The Simple Service Discovery Protocol (SSDP) is a network protocol based on the Internet Protocol Suite for the advertisement and discovery of network services and presence information.
Why prevent an open SSDP service to run on my VPS?
Running an open (UDP) service is not bad on its own. Unfortunately, hackers have also found this feature useful in performing a special type of DDoS attack called an “amplification attack”.

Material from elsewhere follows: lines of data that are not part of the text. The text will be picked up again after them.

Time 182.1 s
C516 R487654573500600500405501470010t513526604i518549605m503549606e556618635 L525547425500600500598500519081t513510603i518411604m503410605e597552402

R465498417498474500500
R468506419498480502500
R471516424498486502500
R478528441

Amplification attacks result in an attacker turning a small amount of bandwidth coming from a small number of machines into a massive traffic load hitting the attacked victim.
As a result, using the SSDP port on a Tilaa VPS is not recommended. We'll show you how to close this gate in this article.
You can use your firewall to block port 1900/udp
Recommended action to close the SSDP port
To see if your Linux-based server is vulnerable, you can use the following command to see if the port is still open or closed:
$ sudo nmap -sU -p 1900 --script=upnp-info IP
PORT STATE SERVICE VERSION
1900/udp open |filtered upnp
Ubuntu & Debian (Uncomplicated FireWall)
Command to close port 1900:
sudo ufw deny 1900
1. Close port 1900 using the following command:
sudo iptables -A INPUT -p udp --dport 1900 -j DROP
2. Restart your firewall as follows to apply the changes:
sudo iptables-save | sudo tee /etc/sysconfig/iptables
sudo service iptables restart
Firewalld (CentOS, DirectAdmin, Plesk, cPanel)
1. Close port 1900 using the command:
sudo firewall-cmd --zone=public --permanent --remove-port=1900/udp
2. Reload your firewall configuration with this command to apply the changes:
sudo firewall-cmd --reload
Your VPS is now safe from malicious use of SSDP port 1900!